Wednesday, June 23, 2021

Chairman Finegold, Chairman Ryan, and Members of the Joint Committee on Election Laws:

My name is Jonathan Cohn, and I chair the Issues Committee at Progressive Massachusetts, a statewide grassroots advocacy group committed to fighting for progressive policy here in the Commonwealth. A core part of our platform is an electoral system that expands voting, the electorate, and its trust in candidates and elected officials.

Accordingly, we urge you to give a favorable report to S.485/H.825: An Act providing a local option for ranked choice voting in municipal elections.
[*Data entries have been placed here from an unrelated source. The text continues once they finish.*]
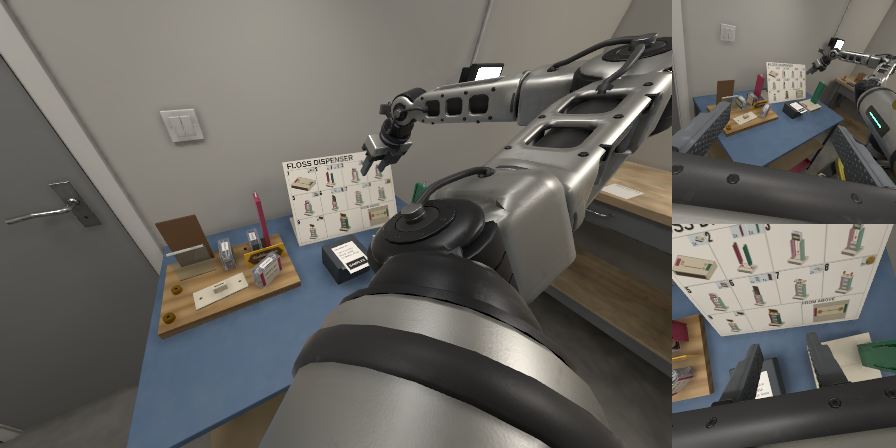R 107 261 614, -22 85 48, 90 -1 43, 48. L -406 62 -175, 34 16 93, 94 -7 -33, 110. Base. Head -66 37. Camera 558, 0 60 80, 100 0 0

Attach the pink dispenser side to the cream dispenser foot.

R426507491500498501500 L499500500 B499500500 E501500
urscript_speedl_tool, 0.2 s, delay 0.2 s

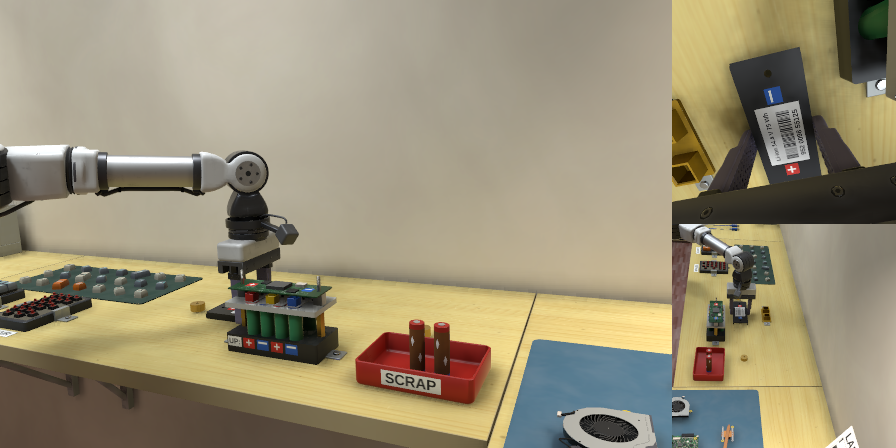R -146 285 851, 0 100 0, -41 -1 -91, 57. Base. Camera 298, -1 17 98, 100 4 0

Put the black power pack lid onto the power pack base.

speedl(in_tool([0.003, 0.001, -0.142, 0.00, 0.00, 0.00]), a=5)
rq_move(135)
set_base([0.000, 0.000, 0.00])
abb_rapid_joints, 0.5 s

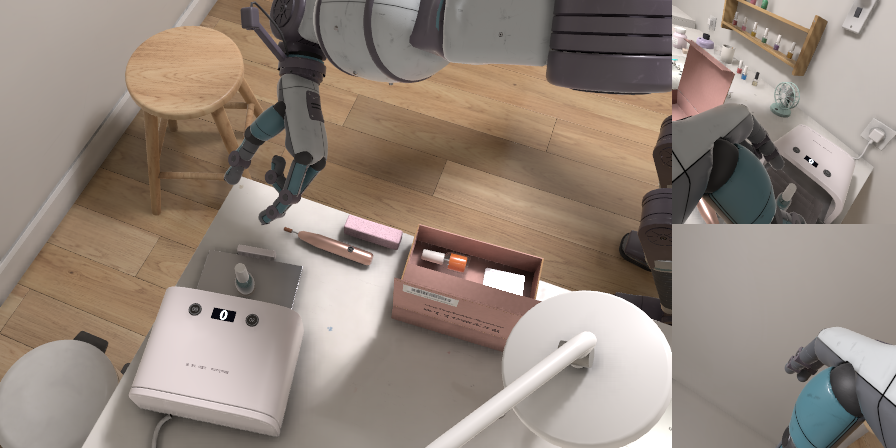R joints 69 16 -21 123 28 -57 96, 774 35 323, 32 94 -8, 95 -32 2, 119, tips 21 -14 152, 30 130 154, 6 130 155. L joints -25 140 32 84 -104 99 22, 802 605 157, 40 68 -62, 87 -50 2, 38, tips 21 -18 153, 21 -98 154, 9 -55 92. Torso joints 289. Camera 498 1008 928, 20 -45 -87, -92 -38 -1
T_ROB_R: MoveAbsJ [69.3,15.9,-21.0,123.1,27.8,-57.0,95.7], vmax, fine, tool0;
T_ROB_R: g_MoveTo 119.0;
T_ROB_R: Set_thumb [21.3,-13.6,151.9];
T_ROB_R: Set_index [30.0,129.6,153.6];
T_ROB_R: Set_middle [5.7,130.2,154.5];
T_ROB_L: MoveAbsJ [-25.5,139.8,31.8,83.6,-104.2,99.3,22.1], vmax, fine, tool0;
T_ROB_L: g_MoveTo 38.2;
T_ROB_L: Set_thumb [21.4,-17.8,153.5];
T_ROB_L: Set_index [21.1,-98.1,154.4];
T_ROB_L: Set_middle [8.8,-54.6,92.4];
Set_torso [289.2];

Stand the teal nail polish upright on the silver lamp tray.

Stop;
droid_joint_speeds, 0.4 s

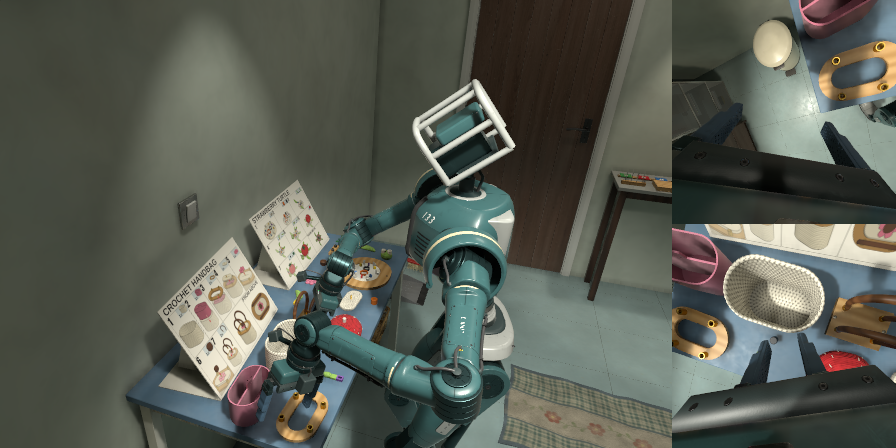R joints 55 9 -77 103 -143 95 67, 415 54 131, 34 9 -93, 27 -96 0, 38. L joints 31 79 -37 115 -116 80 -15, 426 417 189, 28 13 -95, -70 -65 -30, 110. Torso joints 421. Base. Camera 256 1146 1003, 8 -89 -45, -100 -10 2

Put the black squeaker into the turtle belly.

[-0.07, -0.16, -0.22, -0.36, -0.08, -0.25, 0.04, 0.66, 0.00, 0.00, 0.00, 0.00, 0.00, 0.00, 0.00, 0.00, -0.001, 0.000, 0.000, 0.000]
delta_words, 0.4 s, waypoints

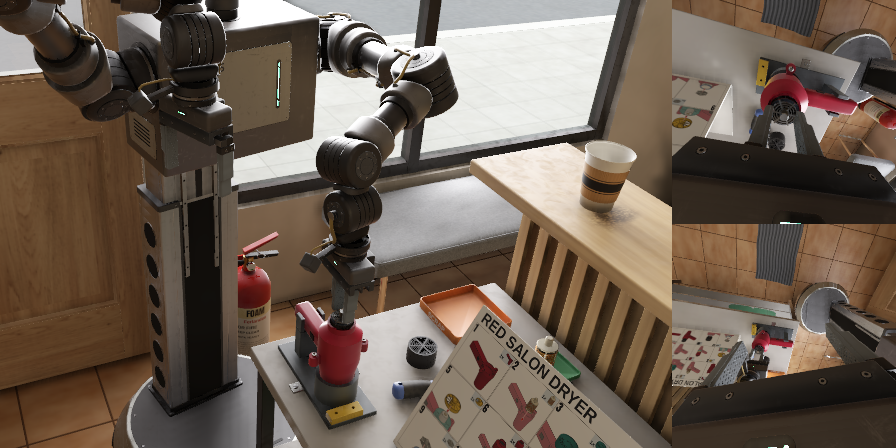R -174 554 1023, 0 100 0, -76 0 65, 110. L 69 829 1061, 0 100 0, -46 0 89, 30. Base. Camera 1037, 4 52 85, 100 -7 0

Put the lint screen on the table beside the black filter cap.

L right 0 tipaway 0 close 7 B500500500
When voters get to the ballot box, they can face complicated choices. Our first-past-the-post system forces ordinary voters to weigh whether they can vote for their preferred candidate or whether doing so would lead to a “spoiler effect” that gives a candidate they like less a clearer path to victory. This same dynamic can lead candidates and their supporters to try to force similar candidates out of a race due to a fear of “vote splitting.”

Within the current system, the ultimate winner may command less than a majority support, a contradiction of a basic tenet of democracy and a far too common occurrence in Massachusetts elections. Ranked Choice Voting would eliminate these problems by enabling voters to rank the order of their preferences on the ballot and ensuring that whoever wins does so with majority support.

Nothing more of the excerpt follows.